When you have 20-30 entries like this, the pattern becomes undeniable. Any lawyer looking at this will immediately see the story: things were fine, something triggered a change, and then you were systematically targeted.

The Follow-Up Email Trick

This is the single most effective documentation technique, and it's completely above board. After every verbal conversation with your manager — especially 1:1s — send a follow-up email within an hour:

"Hi [Manager], thanks for the chat today. Just to confirm my understanding: [restate what they said]. I'll plan to [restate action items]. Let me know if I missed anything."

BCC your personal email every time.

This does three things:

  1. Creates a paper trail. If they later deny saying something, you have the email showing your understanding was different — and they didn't correct you.
  2. Forces honesty. Managers who are building a case against you hate these emails because they can't rewrite history as easily.
  3. Shows professionalism. If this ever ends up in front of HR or a lawyer, you look like the organized, communicative employee — not the "problem" they're claiming you are.

Screenshots: Do Them Right

When screenshotting Slack messages, emails, or documents:

  • Include the date and time. Make sure timestamps are visible in the screenshot.
  • Include context. Don't screenshot just one message — get the whole conversation thread so nothing looks cherry-picked.
  • Save as PNG or PDF. Don't just save to your camera roll where they might get lost. Name them systematically: "2026-02-10_manager_slack_project_removal.png"
  • Back up immediately. Upload to personal cloud storage right away. Don't keep them only on your phone.
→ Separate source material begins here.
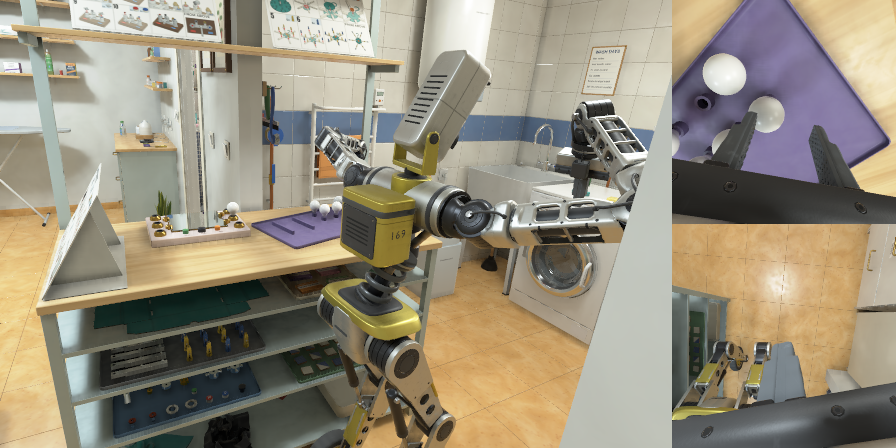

When Documentation Saved Someone's Job

A friend of mine was a senior PM at a FAANG company. Her manager started criticizing her work two weeks after she returned from maternity leave. Three months later, PIP. She would have been toast — except she'd been documenting from day one of the criticism.

Her timeline showed: glowing reviews for two years → maternity leave → immediate criticism upon return → PIP within 90 days. She had follow-up emails showing her manager contradicting himself repeatedly. She had peer feedback proving her work quality hadn't changed. She had Slack messages from her manager making comments about her "availability" that, in context, clearly referenced her modified schedule for pumping.

Her lawyer sent one letter. The company offered six months severance plus accelerated equity vesting. All because she had receipts.

Start Now. Not Tomorrow. Now.

Open a Google Doc on your personal account. Title it "Work Timeline [Your Name]." Write down everything you remember from the last month. Then commit to updating it every single day — even if nothing happened. "3/15 — Normal day, no incidents" is still useful because it shows when things were fine versus when they changed.

Documentation is boring. It's tedious. It feels paranoid when you're doing it. But it is the single biggest difference between people who walk away with nothing and people who walk away with a check.

Your boss has HR backing them up. Your documentation is what backs YOU up.